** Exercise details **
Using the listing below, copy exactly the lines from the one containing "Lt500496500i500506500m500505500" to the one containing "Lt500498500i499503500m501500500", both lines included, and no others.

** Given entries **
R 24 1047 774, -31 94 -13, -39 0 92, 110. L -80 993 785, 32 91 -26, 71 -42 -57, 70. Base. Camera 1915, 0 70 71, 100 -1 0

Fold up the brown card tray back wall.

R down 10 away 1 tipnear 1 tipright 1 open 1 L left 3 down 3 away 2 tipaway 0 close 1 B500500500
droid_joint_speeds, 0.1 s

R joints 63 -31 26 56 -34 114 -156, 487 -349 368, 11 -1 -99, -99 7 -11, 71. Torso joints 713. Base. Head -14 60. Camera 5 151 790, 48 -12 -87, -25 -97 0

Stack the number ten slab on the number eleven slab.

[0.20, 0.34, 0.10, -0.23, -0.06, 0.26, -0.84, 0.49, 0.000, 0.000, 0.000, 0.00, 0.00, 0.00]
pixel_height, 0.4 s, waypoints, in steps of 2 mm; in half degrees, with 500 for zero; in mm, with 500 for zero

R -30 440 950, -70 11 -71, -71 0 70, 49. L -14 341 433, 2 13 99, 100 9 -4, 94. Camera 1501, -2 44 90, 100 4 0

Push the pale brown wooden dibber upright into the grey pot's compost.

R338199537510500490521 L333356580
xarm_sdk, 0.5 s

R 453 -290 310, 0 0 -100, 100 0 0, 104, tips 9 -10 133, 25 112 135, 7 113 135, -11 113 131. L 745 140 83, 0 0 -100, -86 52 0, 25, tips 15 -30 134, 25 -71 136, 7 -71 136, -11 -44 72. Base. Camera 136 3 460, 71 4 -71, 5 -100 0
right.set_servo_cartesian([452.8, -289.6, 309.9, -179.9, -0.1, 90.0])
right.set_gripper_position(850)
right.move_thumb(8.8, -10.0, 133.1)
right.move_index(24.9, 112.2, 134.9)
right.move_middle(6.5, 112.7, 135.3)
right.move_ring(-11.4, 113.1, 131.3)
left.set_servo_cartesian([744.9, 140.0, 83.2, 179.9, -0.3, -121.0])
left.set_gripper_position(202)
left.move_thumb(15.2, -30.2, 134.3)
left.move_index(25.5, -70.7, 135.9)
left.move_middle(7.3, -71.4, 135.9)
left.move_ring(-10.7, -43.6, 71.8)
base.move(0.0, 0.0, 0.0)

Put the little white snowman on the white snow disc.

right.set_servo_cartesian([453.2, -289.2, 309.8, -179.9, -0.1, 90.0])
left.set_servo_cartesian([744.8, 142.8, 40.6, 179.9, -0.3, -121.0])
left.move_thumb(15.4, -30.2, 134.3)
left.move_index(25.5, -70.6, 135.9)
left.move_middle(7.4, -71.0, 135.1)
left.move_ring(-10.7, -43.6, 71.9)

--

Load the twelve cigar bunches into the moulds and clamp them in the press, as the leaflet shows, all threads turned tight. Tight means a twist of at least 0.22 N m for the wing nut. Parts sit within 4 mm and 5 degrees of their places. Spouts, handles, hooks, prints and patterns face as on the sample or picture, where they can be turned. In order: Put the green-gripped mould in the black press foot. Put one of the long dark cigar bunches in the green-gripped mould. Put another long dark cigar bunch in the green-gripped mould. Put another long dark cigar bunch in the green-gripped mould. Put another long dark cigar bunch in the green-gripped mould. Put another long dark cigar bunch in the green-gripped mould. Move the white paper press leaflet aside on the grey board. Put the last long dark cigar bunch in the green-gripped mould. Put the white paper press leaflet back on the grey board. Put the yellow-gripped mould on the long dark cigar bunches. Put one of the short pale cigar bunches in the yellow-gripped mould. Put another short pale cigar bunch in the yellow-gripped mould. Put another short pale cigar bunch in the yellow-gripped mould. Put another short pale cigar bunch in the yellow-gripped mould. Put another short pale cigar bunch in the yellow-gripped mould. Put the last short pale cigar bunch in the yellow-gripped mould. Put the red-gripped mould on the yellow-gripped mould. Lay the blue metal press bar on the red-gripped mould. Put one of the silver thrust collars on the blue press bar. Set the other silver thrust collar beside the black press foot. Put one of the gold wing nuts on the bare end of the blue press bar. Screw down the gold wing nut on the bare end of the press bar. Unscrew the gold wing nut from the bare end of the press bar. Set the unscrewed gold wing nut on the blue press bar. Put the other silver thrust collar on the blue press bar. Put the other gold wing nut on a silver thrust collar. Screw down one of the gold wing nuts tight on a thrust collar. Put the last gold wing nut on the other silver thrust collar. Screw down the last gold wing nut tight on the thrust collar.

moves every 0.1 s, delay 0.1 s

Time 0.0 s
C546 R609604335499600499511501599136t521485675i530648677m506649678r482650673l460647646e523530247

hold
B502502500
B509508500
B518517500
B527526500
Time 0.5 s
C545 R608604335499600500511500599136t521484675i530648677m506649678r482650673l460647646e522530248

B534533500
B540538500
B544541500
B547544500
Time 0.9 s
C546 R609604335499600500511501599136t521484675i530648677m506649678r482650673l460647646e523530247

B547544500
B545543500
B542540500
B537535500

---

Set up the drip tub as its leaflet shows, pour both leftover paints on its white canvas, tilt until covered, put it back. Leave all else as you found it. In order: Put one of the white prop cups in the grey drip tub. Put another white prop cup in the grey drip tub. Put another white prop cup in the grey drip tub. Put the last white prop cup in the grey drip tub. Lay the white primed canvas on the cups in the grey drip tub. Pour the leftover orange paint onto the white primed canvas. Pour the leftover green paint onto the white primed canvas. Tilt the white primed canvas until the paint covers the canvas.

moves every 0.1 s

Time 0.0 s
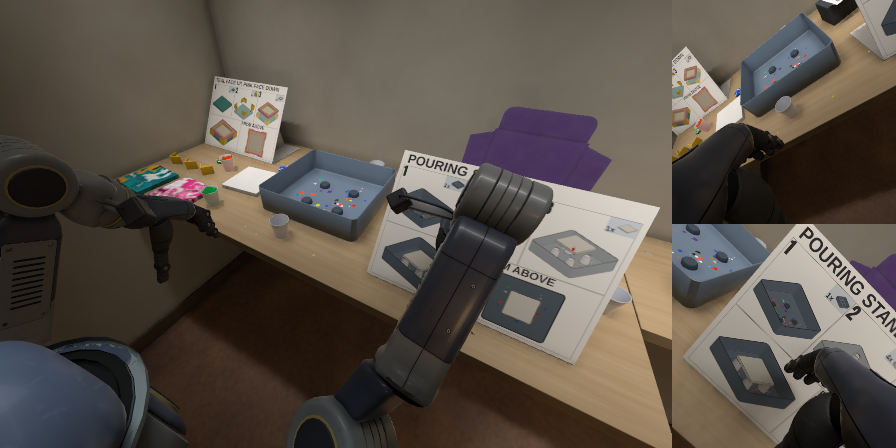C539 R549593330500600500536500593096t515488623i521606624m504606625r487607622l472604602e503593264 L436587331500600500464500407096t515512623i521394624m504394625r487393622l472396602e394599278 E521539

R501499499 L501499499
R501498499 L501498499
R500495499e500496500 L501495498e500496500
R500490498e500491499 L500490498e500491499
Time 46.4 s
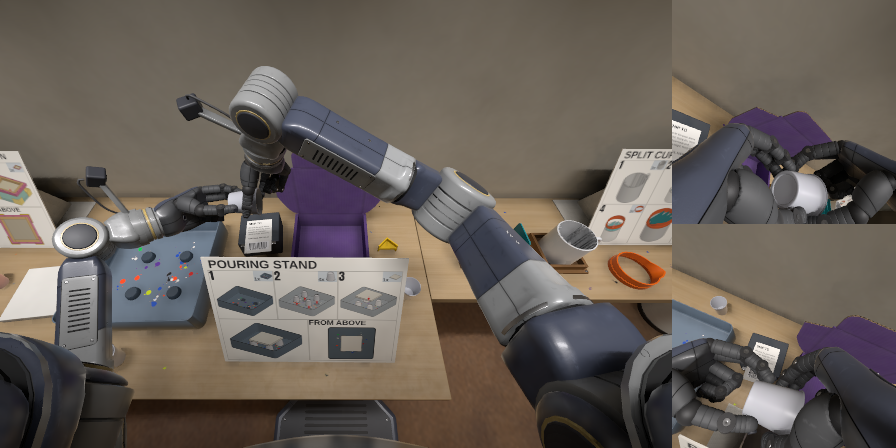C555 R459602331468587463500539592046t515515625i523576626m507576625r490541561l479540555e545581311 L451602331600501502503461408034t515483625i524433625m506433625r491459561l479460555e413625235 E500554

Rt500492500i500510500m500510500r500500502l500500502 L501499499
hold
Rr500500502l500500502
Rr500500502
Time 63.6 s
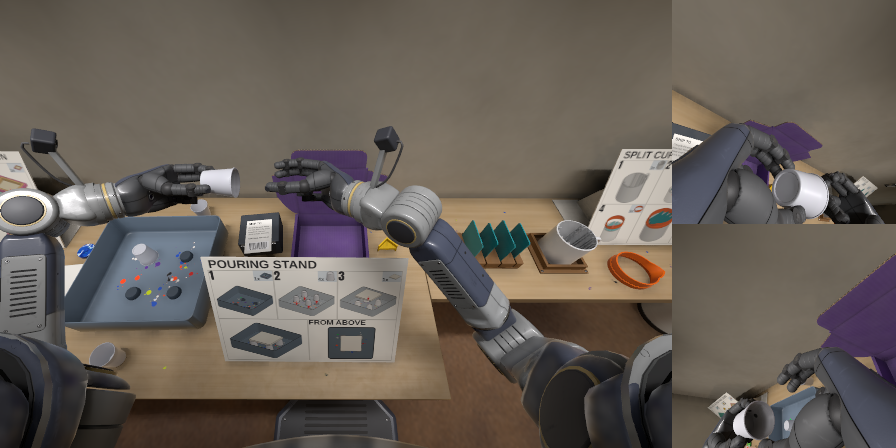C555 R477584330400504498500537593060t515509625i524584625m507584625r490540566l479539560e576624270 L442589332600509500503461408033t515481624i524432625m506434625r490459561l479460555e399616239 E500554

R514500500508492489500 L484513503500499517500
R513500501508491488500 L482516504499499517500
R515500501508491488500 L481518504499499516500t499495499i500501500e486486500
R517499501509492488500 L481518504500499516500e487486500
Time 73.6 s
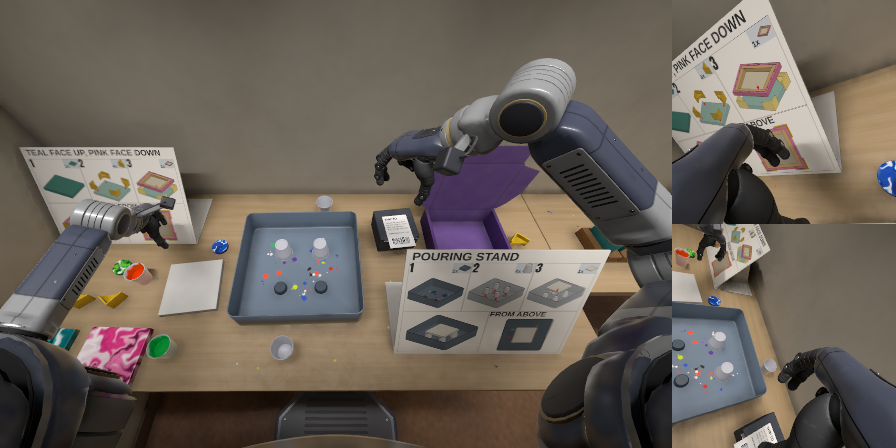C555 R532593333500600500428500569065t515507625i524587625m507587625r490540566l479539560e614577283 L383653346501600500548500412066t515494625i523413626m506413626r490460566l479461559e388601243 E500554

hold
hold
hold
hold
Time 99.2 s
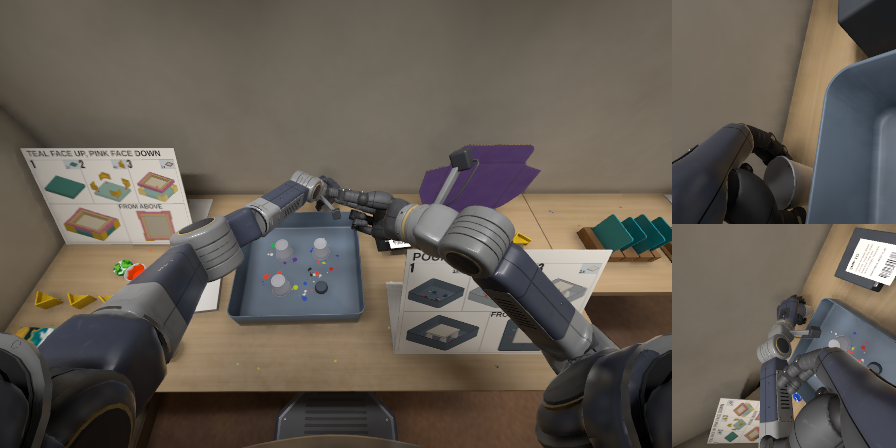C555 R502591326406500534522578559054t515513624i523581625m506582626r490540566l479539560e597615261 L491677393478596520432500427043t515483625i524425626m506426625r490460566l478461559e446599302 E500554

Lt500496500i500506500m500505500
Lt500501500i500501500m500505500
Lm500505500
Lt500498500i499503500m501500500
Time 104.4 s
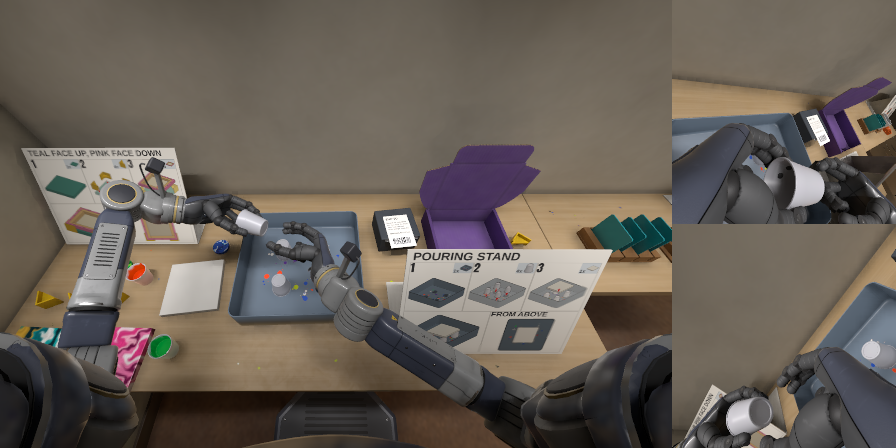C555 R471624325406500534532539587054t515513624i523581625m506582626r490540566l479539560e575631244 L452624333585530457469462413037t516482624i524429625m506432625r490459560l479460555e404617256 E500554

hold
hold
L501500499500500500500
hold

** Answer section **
Lt500496500i500506500m500505500
Lt500501500i500501500m500505500
Lm500505500
Lt500498500i499503500m501500500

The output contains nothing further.